“Literary studies – and critical theory in particular – ask us to pay attention to cultural attitudes and assumptions that often go unexamined. I hope that by thinking critically about the world we inhabit and the cultural artifacts we’re surrounded by, we can not only discover how climate change came to be, but, hopefully, how to envision a way out of the crisis.”
“In the School of Humanities, we were exposed to art and music, literature and ideas, philosophies and frameworks through which stories are told, civilizations are built and viewed. I believe this well-rounded understanding of people and societies underlines that there are universal truths and shared human desires and that everything really is connected. In order to work in sustainability, one must be passionate and empathetic. Understanding the beauty and the brutality of humankind and nature through the arts and across time illustrates our strength and ability to adapt and to be the best we can be, for ourselves and for all of life on earth. It is hard but rewarding work.”
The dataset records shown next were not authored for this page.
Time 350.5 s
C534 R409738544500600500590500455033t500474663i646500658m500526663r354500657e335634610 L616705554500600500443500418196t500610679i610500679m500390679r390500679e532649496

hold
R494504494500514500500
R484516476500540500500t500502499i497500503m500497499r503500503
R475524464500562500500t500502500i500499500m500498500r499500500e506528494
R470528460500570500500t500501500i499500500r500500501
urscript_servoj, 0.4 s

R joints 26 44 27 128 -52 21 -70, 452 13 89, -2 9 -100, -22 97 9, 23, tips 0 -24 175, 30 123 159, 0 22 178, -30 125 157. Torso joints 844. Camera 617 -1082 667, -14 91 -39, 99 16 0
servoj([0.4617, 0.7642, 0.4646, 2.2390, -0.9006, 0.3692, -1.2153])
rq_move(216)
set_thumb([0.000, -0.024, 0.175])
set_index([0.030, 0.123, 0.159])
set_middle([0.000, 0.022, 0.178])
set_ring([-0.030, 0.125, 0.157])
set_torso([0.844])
“Studying the humanities has helped me understand the importance of storytelling and radical imagination in the age of climate catastrophe. At its core, the climate catastrophe is a crisis of a dominant world view that asserts there is only one way – and that way has been predicated upon extraction and exploitation. The humanities must remind us of alternative worldviews, centering marginalized communities, questioning the domains of ‘credibility’ and shifting into a framework that centers lived experience. All of this naturally bleeds into the world of decentering whiteness, decolonizing environmentalism and equipping a generation of diverse storytellers to challenge the narrative.”
“The humanistic study of extractive industries, and the social histories connected to them, will be key for understanding the challenges presented by the climate crisis.”